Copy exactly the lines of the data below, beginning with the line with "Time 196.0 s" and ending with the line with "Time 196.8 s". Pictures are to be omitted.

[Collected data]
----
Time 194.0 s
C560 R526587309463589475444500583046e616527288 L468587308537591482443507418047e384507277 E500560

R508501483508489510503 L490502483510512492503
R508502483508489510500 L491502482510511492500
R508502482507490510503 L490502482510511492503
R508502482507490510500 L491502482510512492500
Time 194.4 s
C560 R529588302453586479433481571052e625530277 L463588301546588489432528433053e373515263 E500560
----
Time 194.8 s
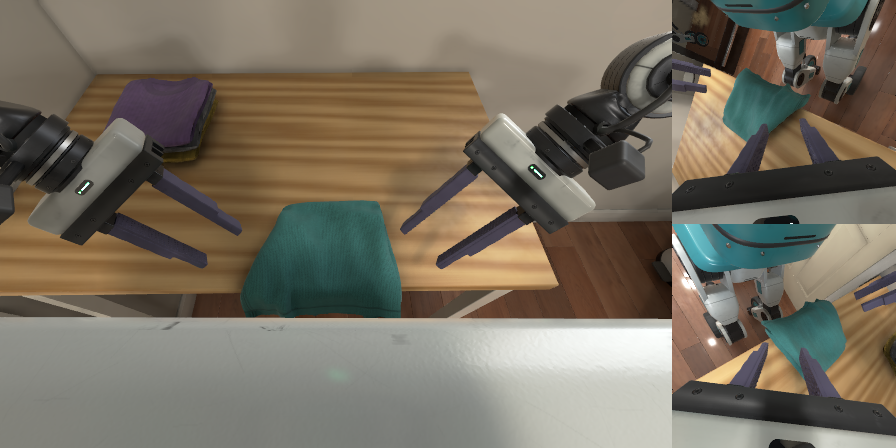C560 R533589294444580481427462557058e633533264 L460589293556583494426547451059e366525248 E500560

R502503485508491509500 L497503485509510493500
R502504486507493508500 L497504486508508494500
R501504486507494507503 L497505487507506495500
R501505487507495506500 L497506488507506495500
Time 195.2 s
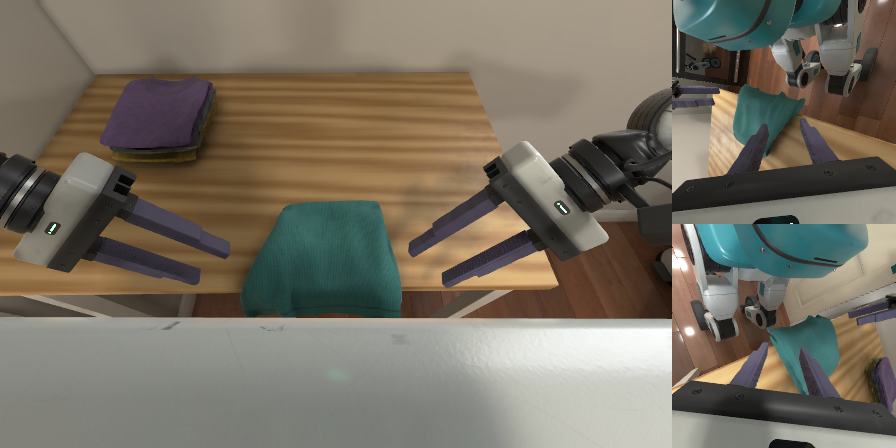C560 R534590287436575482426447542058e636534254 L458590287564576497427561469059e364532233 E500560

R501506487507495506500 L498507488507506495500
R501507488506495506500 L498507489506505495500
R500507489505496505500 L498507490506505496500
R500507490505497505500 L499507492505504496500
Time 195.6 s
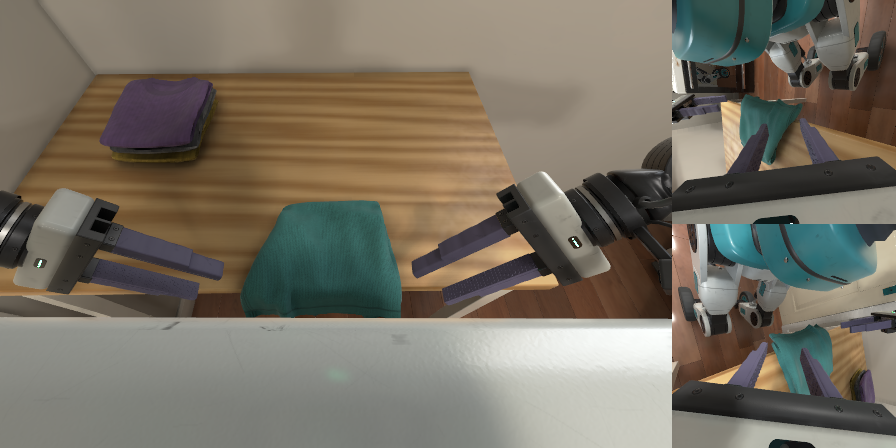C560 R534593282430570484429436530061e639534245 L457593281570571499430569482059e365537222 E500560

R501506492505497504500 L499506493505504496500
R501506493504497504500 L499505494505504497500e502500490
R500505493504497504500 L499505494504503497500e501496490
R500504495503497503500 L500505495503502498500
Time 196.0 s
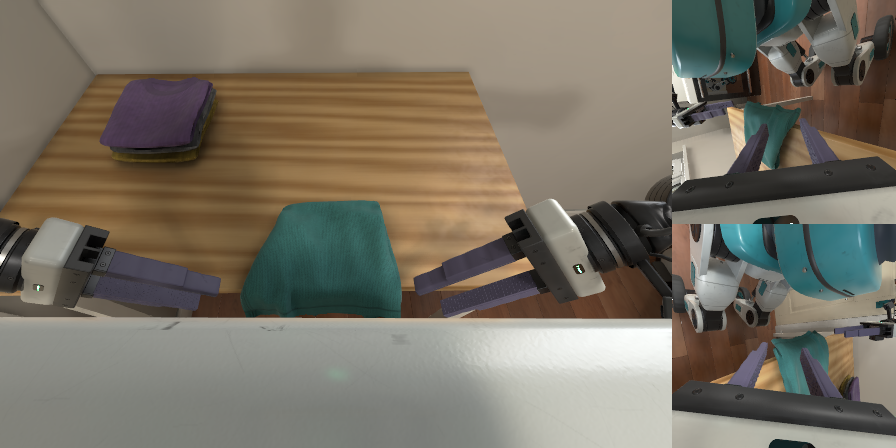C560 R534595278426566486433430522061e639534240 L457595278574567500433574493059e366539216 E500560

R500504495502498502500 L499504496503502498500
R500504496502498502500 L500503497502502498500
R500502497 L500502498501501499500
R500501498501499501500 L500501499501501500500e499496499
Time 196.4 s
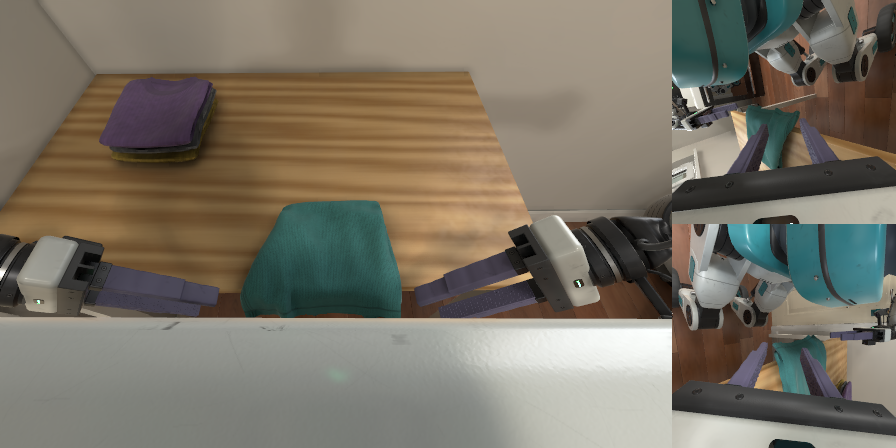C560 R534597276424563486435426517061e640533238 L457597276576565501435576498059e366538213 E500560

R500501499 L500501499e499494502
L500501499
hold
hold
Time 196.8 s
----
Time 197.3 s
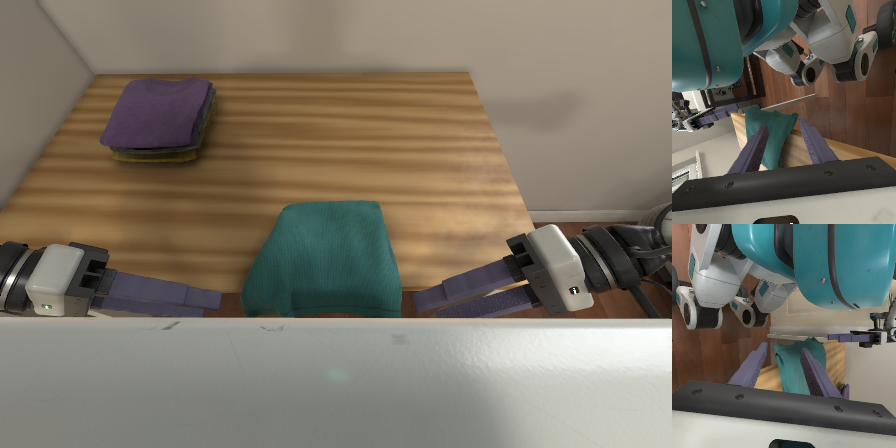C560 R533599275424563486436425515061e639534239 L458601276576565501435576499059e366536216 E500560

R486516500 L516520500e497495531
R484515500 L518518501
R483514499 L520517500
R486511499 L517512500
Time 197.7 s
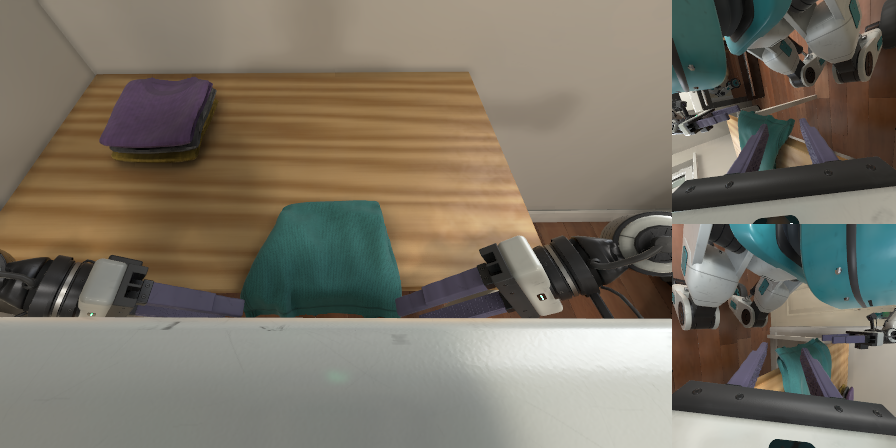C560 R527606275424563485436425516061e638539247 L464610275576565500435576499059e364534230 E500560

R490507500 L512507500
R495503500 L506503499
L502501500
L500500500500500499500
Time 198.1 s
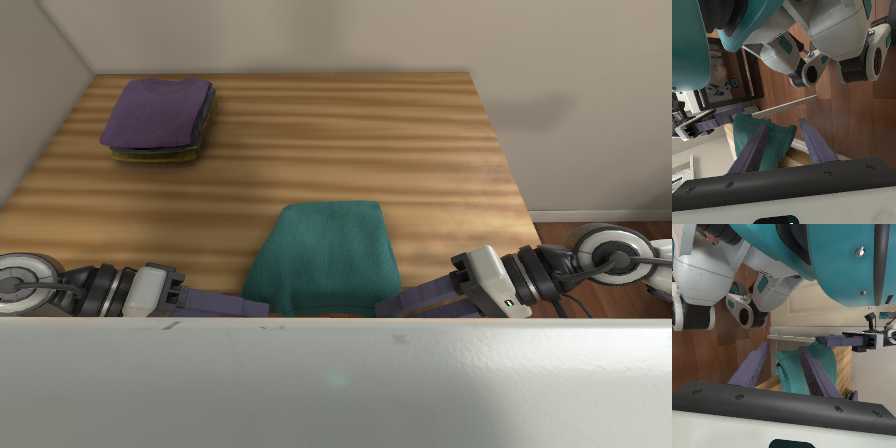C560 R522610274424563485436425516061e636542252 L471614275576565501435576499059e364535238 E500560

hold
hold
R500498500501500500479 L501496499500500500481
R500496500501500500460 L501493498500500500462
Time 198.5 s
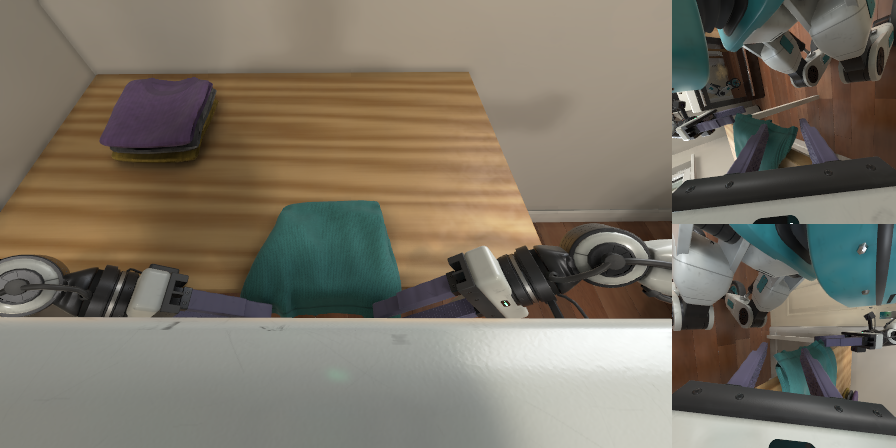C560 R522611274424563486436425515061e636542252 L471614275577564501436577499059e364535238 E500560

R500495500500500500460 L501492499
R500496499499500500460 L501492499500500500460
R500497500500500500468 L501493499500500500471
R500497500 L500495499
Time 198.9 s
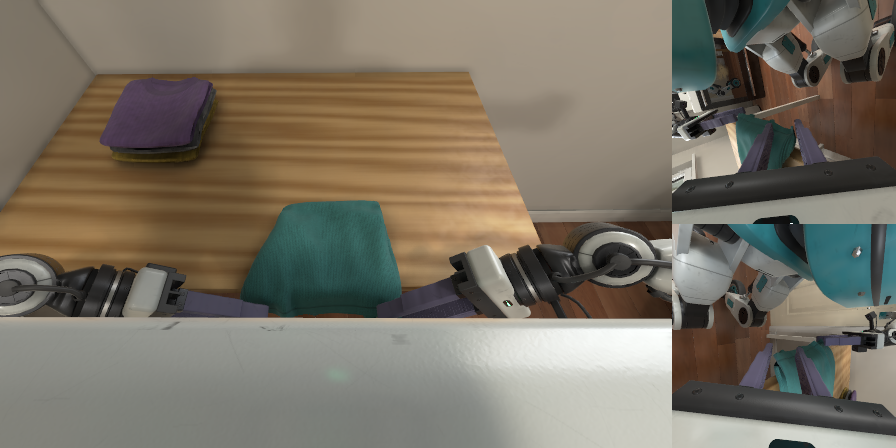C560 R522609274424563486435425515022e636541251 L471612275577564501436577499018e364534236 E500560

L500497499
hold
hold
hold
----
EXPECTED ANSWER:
Time 196.0 s
C560 R534595278426566486433430522061e639534240 L457595278574567500433574493059e366539216 E500560

R500504495502498502500 L499504496503502498500
R500504496502498502500 L500503497502502498500
R500502497 L500502498501501499500
R500501498501499501500 L500501499501501500500e499496499
Time 196.4 s
C560 R534597276424563486435426517061e640533238 L457597276576565501435576498059e366538213 E500560

R500501499 L500501499e499494502
L500501499
hold
hold
Time 196.8 s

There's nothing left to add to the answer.